CAN 2025 : Patrice Motsepe reconnaît les failles et promet des réformes

Le Sud-Africain à la tête de la Confédération africaine de football, Patrice Motsepe, a rompu son silence après le jugement de l’instance d’appel sur le dossier marocain. Dans sa sortie, il n’a pas caché sa tristesse face au chaos qui a éclaté durant la finale de la CAN 2025.

Le football africain écorné

Pour lui, ces dérapages viennent saper tout le boulot mené pendant des années pour rendre le ballon rond africain plus sérieux. Il pointe surtout le fait que ces péripéties cassent les fondamentaux – intégrité, éthique, bonne gestion – que l’organisation tente d’imposer.

« Cela compromet le travail considérable accompli pour garantir des résultats crédibles », a-t-il souligné, parlant aussi d’un climat de doute qui traîne depuis longtemps.

Arbitrage neutre : un objectif encore fragile

Motsepe rappelle qu’à son arrivée au sommet de la CAF, il s’est battu pour des arbitres neutres et des officiels autonomes.
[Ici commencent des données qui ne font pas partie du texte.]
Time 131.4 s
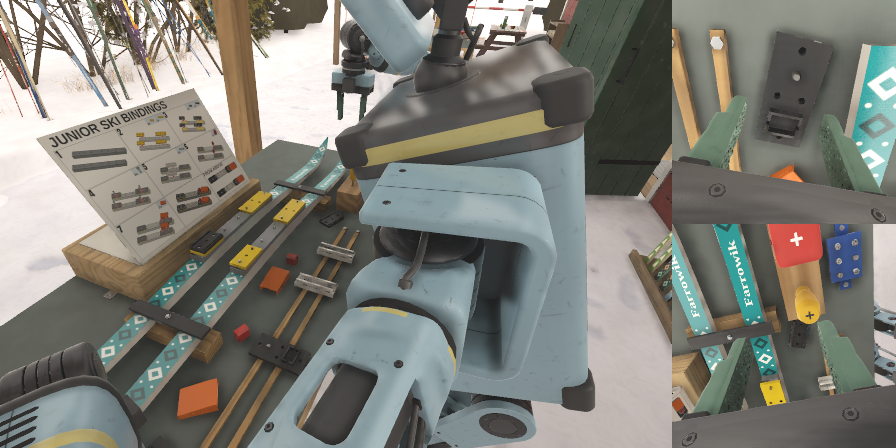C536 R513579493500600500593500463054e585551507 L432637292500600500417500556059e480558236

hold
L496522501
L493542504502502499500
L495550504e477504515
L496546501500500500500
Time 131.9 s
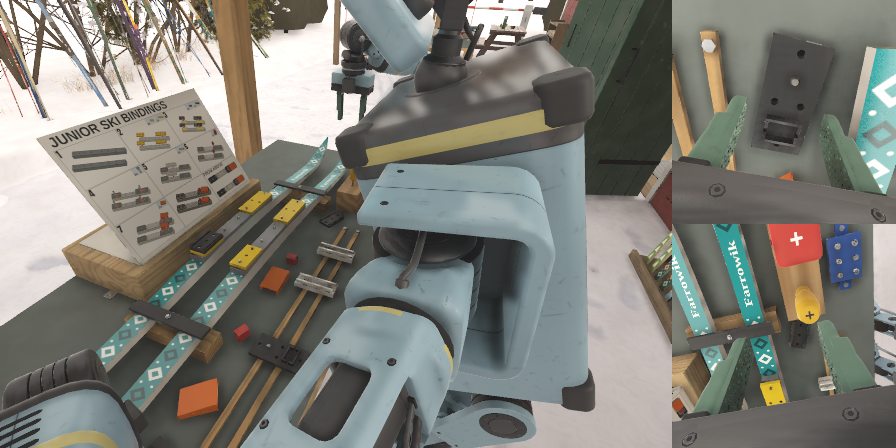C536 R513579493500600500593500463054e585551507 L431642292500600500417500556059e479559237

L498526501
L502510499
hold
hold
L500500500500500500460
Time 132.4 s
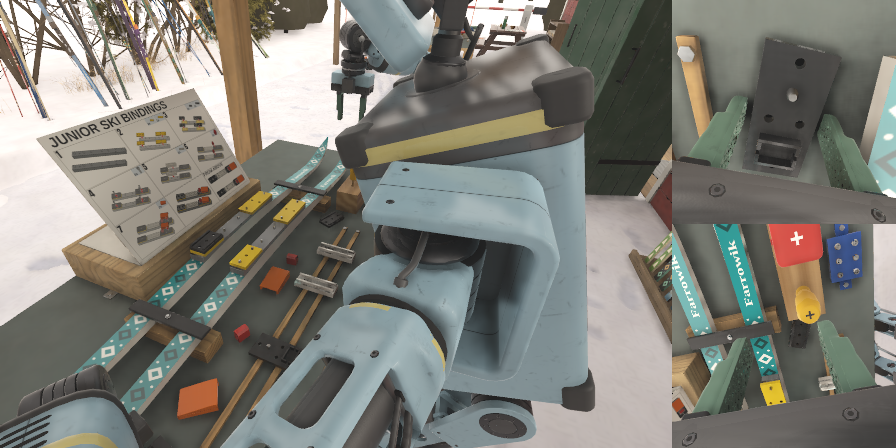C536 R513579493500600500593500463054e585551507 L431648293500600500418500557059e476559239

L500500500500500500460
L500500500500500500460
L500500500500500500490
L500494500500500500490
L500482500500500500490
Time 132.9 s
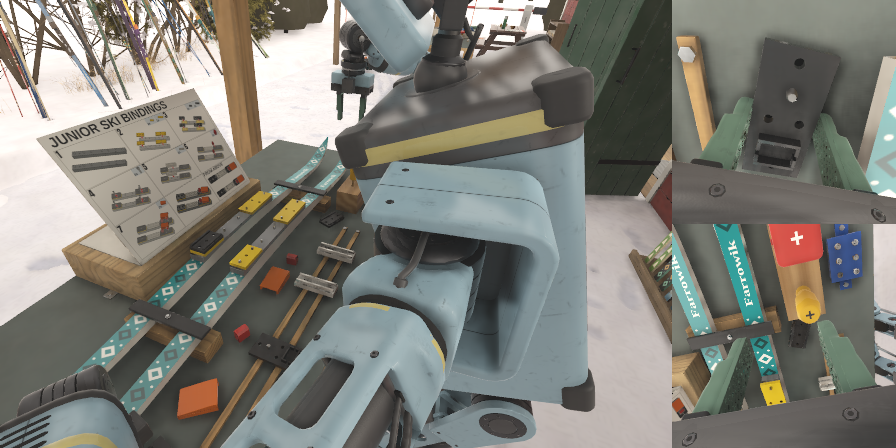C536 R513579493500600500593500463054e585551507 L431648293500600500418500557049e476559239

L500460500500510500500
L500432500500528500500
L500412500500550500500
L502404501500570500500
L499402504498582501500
Il concède des avancées, mais admet que la suspicion reste collée à certains choix, particulièrement pendant les grands rendez-vous.

Le chaos de la finale a ravivé les interrogations sur l’autonomie réelle des tribunaux internes de la CAF. Le dirigeant défend les changements opérés dans la sélection des membres de ces organes, désormais issus de propositions des associations membres et des différentes zones régionales. Selon lui, ces commissions regroupent « certains des juristes les plus respectés du continent », une garantie essentielle pour assurer la légitimité des décisions rendues.
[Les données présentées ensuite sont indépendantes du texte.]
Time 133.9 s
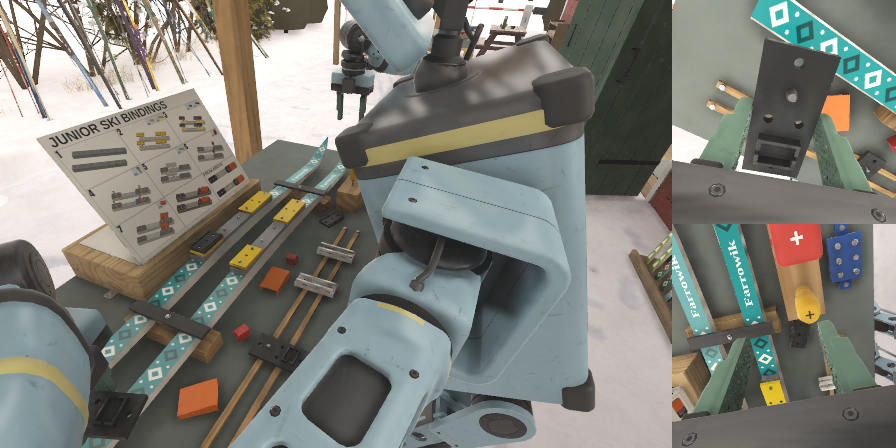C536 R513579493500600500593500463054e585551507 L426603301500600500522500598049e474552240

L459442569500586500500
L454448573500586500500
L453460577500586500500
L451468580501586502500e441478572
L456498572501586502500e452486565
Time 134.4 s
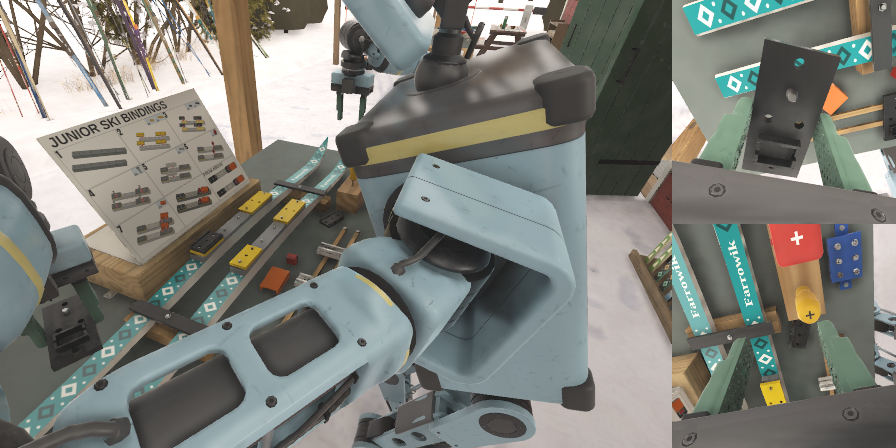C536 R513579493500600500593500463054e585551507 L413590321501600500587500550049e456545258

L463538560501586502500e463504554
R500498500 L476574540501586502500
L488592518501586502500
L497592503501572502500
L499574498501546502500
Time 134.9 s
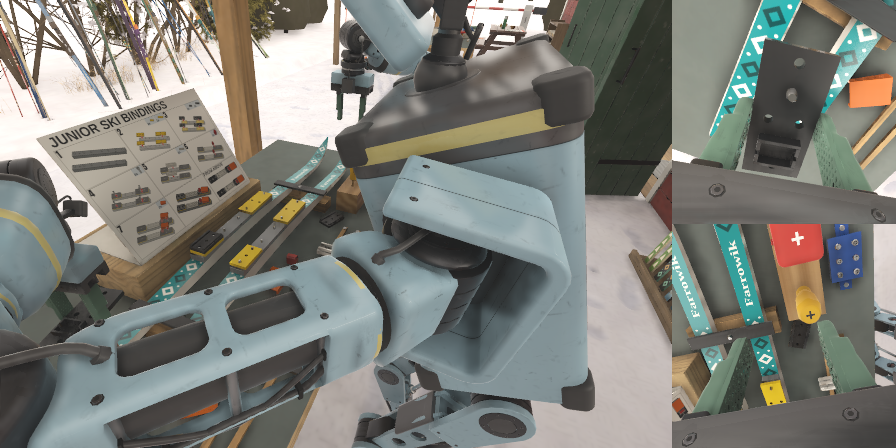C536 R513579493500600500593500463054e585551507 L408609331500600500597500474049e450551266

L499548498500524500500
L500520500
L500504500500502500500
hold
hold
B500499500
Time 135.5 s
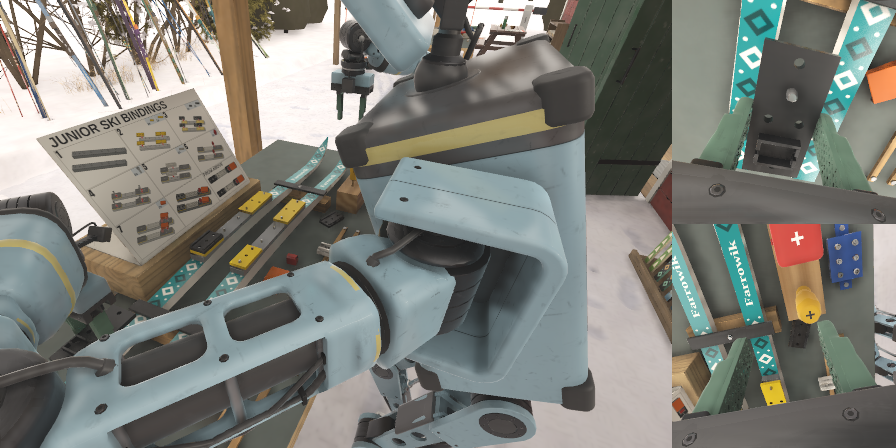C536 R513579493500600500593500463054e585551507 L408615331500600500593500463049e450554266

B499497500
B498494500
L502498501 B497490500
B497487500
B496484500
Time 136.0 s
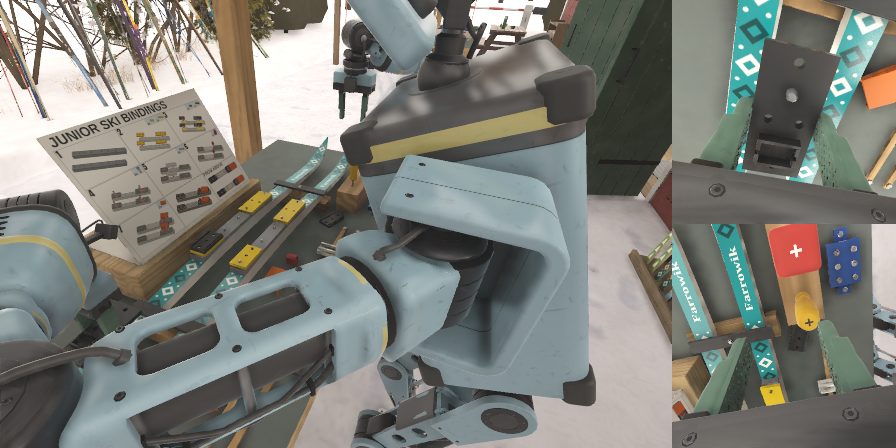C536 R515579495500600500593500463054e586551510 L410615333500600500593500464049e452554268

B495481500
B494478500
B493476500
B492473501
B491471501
Deux jugements opposés, signe d’autonomie ?

Pour Motsepe, le fait que la commission disciplinaire et celle d’appel aient rendu des verdicts contraires prouve justement leur indépendance. Il confirme aussi que le Sénégal compte aller devant le Tribunal arbitral du sport, rappelant que chaque fédération dispose du droit de recours jusqu’aux plus hautes juridictions sportives internationales.

Zéro passe-droit

Le chef de la CAF martèle un axiome : aucune nation ne recevra un traitement spécial. « Toutes les nations africaines seront traitées sur un pied d’égalité », a-t-il assuré, dans un souci de transparence et d’équité.

Le chantier démarre

Face au tollé, la CAF affirme avoir lancé des actions pour boucher les trous repérés. Objectif : restaurer la confiance des supporters et garantir que les décisions arbitrales et judiciaires soient perçues comme justes, impartiales et indépendantes à travers les 54 pays membres.

Motsepe plaide pour garder le niveau haut afin de sauvegarder la réputation du football africain, admettant que rebâtir la confiance prendra du temps.